DROP TABLE IF EXISTS ints; CREATE TABLE ints AS SELECT holes.* FROM holes JOIN :table ON ST_Intersects(holes.wkb_geometry, :table.wkb_geometry) AND ST_Relate(holes.wkb_geometry, :table.wkb_geometry, '2********'); DELETE FROM holes WHERE id IN (SELECT id FROM ints);
I still need to get the difference between the hole geometry and the parcel that resides inside it - this difference is the actual hole I’m looking for.
DROP TABLE IF EXISTS diff_ints; CREATE TABLE diff_ints AS SELECT ints.id, ST_Difference( ints.wkb_geometry, ST_Collect(:table.wkb_geometry) ) wkb_geometry FROM ints, :table WHERE ST_Within(:table.wkb_geometry, ints.wkb_geometry) GROUP BY ints.wkb_geometry, ints.id;
And I’m done with holes. Get back to buffers.
DROP TABLE IF EXISTS buffer; CREATE TABLE buffer AS SELECT id, ST_Buffer(wkb_geometry, 20) wkb_geometry FROM :table; CREATE INDEX buffer_gist_idx ON buffer USING gist(wkb_geometry); ALTER TABLE buffer ADD PRIMARY KEY(id); VACUUM ANALYZE buffer;
Combine all the parts together.
DROP TABLE IF EXISTS diff; CREATE TABLE diff AS SELECT a.id, ST_Difference(a.wkb_geometry, ST_Union(ST_MakeValid(b.wkb_geometry))) as wkb_geometry FROM buffer a, :table b WHERE ST_Intersects(a.wkb_geometry, b.wkb_geometry) GROUP BY a.id, a.wkb_geometry UNION SELECT id::varchar, wkb_geometry FROM holes UNION SELECT id::varchar, wkb_geometry FROM diff_ints; CREATE INDEX diff_gist_idx ON diff USING gist(wkb_geometry); VACUUM ANALYZE diff;
Collect the geometries in every cell, simplify them a little, snap them to 3 decimal numbers, make them valid and dump them to simple features. This query takes ~300,000 ms which is orders of magnitude faster than my initial attempt.
DROP TABLE IF EXISTS uni; CREATE TABLE uni AS SELECT g.ogc_fid AS grid_id, (ST_Dump( ST_MakeValid( ST_SnapToGrid( ST_SimplifyPreserveTopology( ST_CollectionExtract( ST_Buffer( ST_Collect( ST_Intersection(a.wkb_geometry, g.wkb_geometry) ) , 0) , 3) , 0.1) , 0.001) ) )).geom as wkb_geometry FROM diff a, grid g WHERE ST_Intersects(a.wkb_geometry, g.wkb_geometry) GROUP BY g.ogc_fid;
After running the query it is reasonable to check the results. I’m only interested in polygonal geometries,
ST_GeometryType() would tell me of any other geometry type. Invalid geometries are not allowed.

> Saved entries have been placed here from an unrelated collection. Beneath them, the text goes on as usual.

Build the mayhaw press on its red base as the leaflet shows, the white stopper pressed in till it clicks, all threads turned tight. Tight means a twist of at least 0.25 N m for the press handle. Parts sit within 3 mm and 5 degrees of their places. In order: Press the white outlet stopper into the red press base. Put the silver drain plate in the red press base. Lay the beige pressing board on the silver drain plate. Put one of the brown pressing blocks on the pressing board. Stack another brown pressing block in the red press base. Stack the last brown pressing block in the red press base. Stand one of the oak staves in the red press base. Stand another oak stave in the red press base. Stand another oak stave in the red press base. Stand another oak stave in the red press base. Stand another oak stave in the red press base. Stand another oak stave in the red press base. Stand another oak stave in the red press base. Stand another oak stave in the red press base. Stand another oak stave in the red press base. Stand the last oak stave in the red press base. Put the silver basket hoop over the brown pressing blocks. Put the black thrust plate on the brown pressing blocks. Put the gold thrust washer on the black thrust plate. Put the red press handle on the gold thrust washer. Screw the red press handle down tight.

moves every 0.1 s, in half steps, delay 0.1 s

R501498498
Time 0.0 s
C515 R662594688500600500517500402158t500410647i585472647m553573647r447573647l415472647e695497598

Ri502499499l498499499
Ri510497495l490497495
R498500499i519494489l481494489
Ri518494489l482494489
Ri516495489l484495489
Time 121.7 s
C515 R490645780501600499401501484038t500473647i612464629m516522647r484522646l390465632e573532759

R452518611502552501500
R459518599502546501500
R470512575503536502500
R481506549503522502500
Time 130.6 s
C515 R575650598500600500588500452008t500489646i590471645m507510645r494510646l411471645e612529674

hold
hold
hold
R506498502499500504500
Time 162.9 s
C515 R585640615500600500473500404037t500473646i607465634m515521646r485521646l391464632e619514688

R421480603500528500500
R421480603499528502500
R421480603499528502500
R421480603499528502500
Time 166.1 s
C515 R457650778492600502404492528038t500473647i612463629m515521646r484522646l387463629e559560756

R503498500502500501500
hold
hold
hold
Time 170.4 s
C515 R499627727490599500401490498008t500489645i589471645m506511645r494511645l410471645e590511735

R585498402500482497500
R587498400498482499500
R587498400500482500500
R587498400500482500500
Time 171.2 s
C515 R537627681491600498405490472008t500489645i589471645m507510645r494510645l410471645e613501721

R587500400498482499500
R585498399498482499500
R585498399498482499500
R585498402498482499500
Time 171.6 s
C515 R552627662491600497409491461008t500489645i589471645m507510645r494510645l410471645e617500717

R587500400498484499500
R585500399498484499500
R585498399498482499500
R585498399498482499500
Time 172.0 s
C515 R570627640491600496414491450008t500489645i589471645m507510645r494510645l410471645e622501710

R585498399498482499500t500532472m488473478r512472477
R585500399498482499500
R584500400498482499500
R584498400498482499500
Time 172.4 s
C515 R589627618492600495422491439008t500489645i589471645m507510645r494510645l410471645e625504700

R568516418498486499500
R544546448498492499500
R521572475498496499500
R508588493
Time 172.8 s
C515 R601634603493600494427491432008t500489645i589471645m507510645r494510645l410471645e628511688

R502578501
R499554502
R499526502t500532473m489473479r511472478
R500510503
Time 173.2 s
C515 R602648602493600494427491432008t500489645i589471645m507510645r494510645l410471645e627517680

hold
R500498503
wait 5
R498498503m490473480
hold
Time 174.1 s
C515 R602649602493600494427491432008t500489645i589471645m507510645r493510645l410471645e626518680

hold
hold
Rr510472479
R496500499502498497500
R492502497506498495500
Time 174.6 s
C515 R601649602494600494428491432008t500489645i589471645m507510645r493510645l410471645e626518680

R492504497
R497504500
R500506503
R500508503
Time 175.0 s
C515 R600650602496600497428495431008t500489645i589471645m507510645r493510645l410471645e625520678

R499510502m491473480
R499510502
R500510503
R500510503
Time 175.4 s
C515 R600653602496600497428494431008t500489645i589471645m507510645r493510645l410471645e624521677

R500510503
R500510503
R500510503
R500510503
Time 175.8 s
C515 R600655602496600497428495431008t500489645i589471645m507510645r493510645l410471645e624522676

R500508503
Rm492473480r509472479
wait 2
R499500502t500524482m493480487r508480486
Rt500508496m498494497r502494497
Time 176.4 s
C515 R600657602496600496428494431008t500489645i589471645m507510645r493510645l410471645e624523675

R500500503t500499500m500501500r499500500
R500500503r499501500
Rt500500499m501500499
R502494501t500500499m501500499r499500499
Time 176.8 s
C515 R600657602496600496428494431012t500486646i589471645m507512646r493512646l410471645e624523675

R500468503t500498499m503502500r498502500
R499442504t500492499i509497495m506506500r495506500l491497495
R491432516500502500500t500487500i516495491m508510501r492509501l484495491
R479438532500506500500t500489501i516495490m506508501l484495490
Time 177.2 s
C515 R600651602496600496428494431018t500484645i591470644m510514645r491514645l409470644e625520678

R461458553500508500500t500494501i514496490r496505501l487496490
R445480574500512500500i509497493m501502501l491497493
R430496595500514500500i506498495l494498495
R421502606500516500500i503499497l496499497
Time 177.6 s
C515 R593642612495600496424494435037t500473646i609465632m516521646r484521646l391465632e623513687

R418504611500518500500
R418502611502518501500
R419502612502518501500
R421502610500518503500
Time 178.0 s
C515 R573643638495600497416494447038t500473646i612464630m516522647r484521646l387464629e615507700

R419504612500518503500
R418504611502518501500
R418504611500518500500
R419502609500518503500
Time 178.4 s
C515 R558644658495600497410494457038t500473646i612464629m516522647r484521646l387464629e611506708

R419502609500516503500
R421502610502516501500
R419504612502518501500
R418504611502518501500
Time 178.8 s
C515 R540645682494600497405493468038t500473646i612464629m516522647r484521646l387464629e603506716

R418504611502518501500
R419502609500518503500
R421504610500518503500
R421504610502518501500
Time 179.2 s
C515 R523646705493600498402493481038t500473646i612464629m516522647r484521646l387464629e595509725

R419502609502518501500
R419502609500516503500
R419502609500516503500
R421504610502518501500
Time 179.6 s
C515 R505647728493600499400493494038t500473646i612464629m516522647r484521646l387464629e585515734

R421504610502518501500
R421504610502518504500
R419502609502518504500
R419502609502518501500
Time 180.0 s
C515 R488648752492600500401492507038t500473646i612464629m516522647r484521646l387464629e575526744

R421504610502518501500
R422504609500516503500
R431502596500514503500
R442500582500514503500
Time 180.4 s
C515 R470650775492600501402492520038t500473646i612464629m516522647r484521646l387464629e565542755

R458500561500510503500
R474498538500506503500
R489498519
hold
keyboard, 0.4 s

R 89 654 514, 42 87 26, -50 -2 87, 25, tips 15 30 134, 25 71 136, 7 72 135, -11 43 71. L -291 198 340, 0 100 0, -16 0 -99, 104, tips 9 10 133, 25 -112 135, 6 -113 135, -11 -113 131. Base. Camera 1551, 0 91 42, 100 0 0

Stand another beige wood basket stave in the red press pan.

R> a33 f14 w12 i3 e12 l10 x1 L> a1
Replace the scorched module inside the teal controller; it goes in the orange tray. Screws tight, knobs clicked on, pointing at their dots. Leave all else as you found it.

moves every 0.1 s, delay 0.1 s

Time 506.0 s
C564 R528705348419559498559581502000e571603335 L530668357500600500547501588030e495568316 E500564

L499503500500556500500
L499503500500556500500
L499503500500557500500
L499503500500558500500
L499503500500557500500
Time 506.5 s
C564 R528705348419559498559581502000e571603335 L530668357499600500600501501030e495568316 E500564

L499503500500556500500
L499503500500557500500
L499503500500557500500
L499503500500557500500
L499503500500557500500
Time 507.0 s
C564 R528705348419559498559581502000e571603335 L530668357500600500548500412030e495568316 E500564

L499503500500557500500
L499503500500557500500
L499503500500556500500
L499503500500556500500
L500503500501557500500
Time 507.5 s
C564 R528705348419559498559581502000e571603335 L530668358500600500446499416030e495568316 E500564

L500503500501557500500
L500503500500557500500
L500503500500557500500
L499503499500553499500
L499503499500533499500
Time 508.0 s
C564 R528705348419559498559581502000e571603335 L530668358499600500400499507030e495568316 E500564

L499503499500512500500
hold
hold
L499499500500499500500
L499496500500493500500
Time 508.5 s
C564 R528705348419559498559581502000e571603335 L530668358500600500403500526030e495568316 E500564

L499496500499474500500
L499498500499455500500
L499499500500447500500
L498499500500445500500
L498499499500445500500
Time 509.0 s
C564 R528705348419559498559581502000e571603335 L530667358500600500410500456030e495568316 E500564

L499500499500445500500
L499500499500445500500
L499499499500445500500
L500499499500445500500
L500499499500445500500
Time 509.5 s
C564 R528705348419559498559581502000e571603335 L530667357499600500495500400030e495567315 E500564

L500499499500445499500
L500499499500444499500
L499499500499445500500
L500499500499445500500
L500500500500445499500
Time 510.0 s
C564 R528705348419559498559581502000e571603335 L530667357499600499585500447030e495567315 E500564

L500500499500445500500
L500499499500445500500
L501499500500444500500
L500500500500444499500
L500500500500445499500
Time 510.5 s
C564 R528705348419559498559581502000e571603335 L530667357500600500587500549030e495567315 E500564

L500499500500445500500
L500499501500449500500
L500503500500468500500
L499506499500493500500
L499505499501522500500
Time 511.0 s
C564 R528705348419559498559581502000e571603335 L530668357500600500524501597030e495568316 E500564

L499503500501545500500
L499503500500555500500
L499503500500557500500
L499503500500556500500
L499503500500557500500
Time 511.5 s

SELECT DISTINCT ST_GeometryType(wkb_geometry) FROM uni; SELECT COUNT(1) FROM uni WHERE NOT ST_IsValid(wkb_geometry);
Add primary key on serial column as a last SQL step.
ALTER TABLE uni ADD COLUMN id serial; ALTER TABLE uni ADD PRIMARY KEY(id);
And spit it out as a shapefile.
ogr2ogr -f "ESRI Shapefile" output.shp PG:"dbname=ign user=postgres" uni -s_srs "EPSG:2154" -t_srs "EPSG:2154" -lco ENCODING=UTF-8
- More of little seems to be faster than less of bigger.
- Never stop learning and trying different approaches.
- Although using
CTEmight be tempting, creating separate tables for separate steps of the whole process is much more comfortable for debugging.